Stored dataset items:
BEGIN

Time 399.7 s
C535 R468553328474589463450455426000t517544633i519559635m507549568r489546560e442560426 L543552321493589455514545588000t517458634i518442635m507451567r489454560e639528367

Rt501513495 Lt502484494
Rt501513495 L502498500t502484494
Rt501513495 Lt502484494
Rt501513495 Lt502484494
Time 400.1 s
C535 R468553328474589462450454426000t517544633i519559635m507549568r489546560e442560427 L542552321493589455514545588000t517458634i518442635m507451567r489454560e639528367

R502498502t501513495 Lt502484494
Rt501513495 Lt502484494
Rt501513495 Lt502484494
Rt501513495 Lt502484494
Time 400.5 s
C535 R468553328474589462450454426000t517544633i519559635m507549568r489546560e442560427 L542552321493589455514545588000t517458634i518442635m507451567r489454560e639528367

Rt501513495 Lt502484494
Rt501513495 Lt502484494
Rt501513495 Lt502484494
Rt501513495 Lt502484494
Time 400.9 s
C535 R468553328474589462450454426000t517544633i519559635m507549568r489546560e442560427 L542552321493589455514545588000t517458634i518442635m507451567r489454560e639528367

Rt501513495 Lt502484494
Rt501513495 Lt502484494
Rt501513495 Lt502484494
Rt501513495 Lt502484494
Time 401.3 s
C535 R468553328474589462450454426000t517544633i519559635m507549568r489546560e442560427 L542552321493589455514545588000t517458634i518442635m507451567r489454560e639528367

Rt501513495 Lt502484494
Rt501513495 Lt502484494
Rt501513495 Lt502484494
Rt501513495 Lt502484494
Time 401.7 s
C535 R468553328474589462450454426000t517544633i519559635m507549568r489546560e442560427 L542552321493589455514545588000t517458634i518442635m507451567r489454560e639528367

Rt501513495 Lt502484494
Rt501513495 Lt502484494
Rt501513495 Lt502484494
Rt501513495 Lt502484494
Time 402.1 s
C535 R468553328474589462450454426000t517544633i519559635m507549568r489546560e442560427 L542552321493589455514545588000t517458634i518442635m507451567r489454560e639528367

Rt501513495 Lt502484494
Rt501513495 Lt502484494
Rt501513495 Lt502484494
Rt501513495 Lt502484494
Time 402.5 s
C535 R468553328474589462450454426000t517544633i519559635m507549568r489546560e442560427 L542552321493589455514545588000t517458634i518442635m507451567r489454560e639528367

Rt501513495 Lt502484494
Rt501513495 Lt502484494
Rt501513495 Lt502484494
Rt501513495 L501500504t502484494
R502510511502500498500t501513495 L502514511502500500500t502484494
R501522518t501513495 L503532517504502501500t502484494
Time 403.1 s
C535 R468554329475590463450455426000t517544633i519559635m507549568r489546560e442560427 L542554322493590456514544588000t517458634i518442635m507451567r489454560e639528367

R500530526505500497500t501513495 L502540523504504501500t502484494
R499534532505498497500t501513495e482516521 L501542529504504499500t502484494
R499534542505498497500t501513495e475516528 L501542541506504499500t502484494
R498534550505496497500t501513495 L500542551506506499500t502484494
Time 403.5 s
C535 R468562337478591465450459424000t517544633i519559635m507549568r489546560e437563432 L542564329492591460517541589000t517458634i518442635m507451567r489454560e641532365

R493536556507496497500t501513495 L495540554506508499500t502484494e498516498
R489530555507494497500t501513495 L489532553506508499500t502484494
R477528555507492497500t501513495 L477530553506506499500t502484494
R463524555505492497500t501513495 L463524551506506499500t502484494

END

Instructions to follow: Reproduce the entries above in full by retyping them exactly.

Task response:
Time 399.7 s
C535 R468553328474589463450455426000t517544633i519559635m507549568r489546560e442560426 L543552321493589455514545588000t517458634i518442635m507451567r489454560e639528367

Rt501513495 Lt502484494
Rt501513495 L502498500t502484494
Rt501513495 Lt502484494
Rt501513495 Lt502484494
Time 400.1 s
C535 R468553328474589462450454426000t517544633i519559635m507549568r489546560e442560427 L542552321493589455514545588000t517458634i518442635m507451567r489454560e639528367

R502498502t501513495 Lt502484494
Rt501513495 Lt502484494
Rt501513495 Lt502484494
Rt501513495 Lt502484494
Time 400.5 s
C535 R468553328474589462450454426000t517544633i519559635m507549568r489546560e442560427 L542552321493589455514545588000t517458634i518442635m507451567r489454560e639528367

Rt501513495 Lt502484494
Rt501513495 Lt502484494
Rt501513495 Lt502484494
Rt501513495 Lt502484494
Time 400.9 s
C535 R468553328474589462450454426000t517544633i519559635m507549568r489546560e442560427 L542552321493589455514545588000t517458634i518442635m507451567r489454560e639528367

Rt501513495 Lt502484494
Rt501513495 Lt502484494
Rt501513495 Lt502484494
Rt501513495 Lt502484494
Time 401.3 s
C535 R468553328474589462450454426000t517544633i519559635m507549568r489546560e442560427 L542552321493589455514545588000t517458634i518442635m507451567r489454560e639528367

Rt501513495 Lt502484494
Rt501513495 Lt502484494
Rt501513495 Lt502484494
Rt501513495 Lt502484494
Time 401.7 s
C535 R468553328474589462450454426000t517544633i519559635m507549568r489546560e442560427 L542552321493589455514545588000t517458634i518442635m507451567r489454560e639528367

Rt501513495 Lt502484494
Rt501513495 Lt502484494
Rt501513495 Lt502484494
Rt501513495 Lt502484494
Time 402.1 s
C535 R468553328474589462450454426000t517544633i519559635m507549568r489546560e442560427 L542552321493589455514545588000t517458634i518442635m507451567r489454560e639528367

Rt501513495 Lt502484494
Rt501513495 Lt502484494
Rt501513495 Lt502484494
Rt501513495 Lt502484494
Time 402.5 s
C535 R468553328474589462450454426000t517544633i519559635m507549568r489546560e442560427 L542552321493589455514545588000t517458634i518442635m507451567r489454560e639528367

Rt501513495 Lt502484494
Rt501513495 Lt502484494
Rt501513495 Lt502484494
Rt501513495 L501500504t502484494
R502510511502500498500t501513495 L502514511502500500500t502484494
R501522518t501513495 L503532517504502501500t502484494
Time 403.1 s
C535 R468554329475590463450455426000t517544633i519559635m507549568r489546560e442560427 L542554322493590456514544588000t517458634i518442635m507451567r489454560e639528367

R500530526505500497500t501513495 L502540523504504501500t502484494
R499534532505498497500t501513495e482516521 L501542529504504499500t502484494
R499534542505498497500t501513495e475516528 L501542541506504499500t502484494
R498534550505496497500t501513495 L500542551506506499500t502484494
Time 403.5 s
C535 R468562337478591465450459424000t517544633i519559635m507549568r489546560e437563432 L542564329492591460517541589000t517458634i518442635m507451567r489454560e641532365

R493536556507496497500t501513495 L495540554506508499500t502484494e498516498
R489530555507494497500t501513495 L489532553506508499500t502484494
R477528555507492497500t501513495 L477530553506506499500t502484494
R463524555505492497500t501513495 L463524551506506499500t502484494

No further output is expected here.